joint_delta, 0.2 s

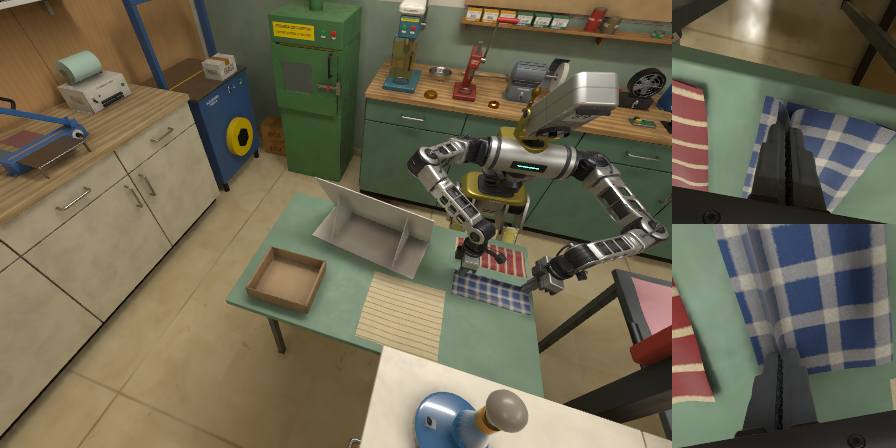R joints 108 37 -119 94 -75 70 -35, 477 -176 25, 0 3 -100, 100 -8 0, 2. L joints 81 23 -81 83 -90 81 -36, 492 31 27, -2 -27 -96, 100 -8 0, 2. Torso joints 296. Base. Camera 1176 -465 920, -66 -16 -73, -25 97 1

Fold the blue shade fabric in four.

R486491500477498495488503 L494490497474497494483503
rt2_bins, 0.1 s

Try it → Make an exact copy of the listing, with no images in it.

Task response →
joint_delta, 0.2 s

R joints 108 37 -119 94 -75 70 -35, 477 -176 25, 0 3 -100, 100 -8 0, 2. L joints 81 23 -81 83 -90 81 -36, 492 31 27, -2 -27 -96, 100 -8 0, 2. Torso joints 296. Base. Camera 1176 -465 920, -66 -16 -73, -25 97 1

Fold the blue shade fabric in four.

R486491500477498495488503 L494490497474497494483503
rt2_bins, 0.1 s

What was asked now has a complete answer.